Preventing rats in your home

Rats can gain access to a house in a number of ways, most if not all of which can be prevented by good maintenance:

  • ensure all gaps in brickwork are permanently sealed. Gaps are not normally present but can result from improvements or disrepair, i.e. pipes or cables have been inserted or removed.
  • repair broken air vents/bricks
  • with older houses, ensure any gaps under external doors are effectively closed
  • open eaves in older style houses also permit access and should be wired over (do not stop the loft ventilation)
  • rats in the loft have gained access either by climbing up pipes or within the cavity wall itself and may indicate a problem in the drains. Check your manholes for tell-tale signs such as droppings, soil (from tunnelling) 

Preventing rats in your garden

Feed the birds not the rats! Take care when putting out bird food or kitchen scraps so as not to encourage unwanted visitors. Large amounts scattered about may well bring rats into your garden. The Royal Society for the Protection of Birds (RSPB) can advise on feeding garden birds, please phone 01767 693690.

Home composting is an environmentally friendly way to recycle 'green' household waste. It is not recommended to recycle any cooked food scraps and leftovers by composting. Beware too: a badly constructed or poorly maintained heap will provide attractive accommodation for rats.

If you have an aviary or keep animals outdoors in an enclosure or hutch, you will need to take extra care as spilt animal feed, accumulated droppings and bedding material will attract vermin.

Overgrown, untidy gardens, accumulated refuse, stockpiles of materials, or plain old junk can easily become infested, especially if there is a local food source. A tidy garden will avoid many problems including rats, and neighbours will appreciate it too!

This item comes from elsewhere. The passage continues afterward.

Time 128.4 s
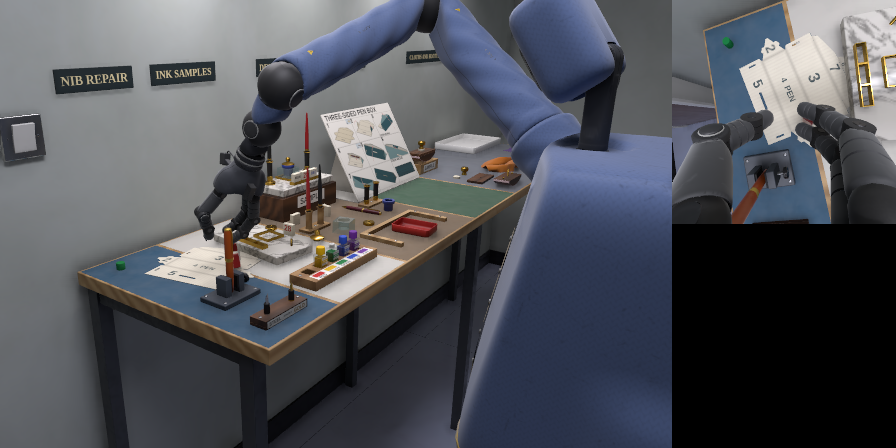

Non-professional use of rodenticides

Certain rodenticides are available over the counter for those wishing to carry out treatment themselves. However, extreme caution is necessary when using poisons in the open or indoors. For this reason, we DO NOT recommend self-application unless you are confident you know how to do so properly and without exposing non-target animals to the risk of accidental poisoning. Other than the distress it can cause, it is illegal and could result in prosecution.